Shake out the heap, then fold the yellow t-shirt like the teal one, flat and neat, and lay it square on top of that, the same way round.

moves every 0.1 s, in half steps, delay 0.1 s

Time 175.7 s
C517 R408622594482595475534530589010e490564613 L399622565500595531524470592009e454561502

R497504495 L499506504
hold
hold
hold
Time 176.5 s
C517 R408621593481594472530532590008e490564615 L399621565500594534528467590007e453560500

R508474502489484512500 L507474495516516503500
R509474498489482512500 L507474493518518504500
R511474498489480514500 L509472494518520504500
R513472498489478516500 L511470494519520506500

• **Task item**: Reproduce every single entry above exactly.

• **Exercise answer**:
Shake out the heap, then fold the yellow t-shirt like the teal one, flat and neat, and lay it square on top of that, the same way round.

moves every 0.1 s, in half steps, delay 0.1 s

Time 175.7 s
C517 R408622594482595475534530589010e490564613 L399622565500595531524470592009e454561502

R497504495 L499506504
hold
hold
hold
Time 176.5 s
C517 R408621593481594472530532590008e490564615 L399621565500594534528467590007e453560500

R508474502489484512500 L507474495516516503500
R509474498489482512500 L507474493518518504500
R511474498489480514500 L509472494518520504500
R513472498489478516500 L511470494519520506500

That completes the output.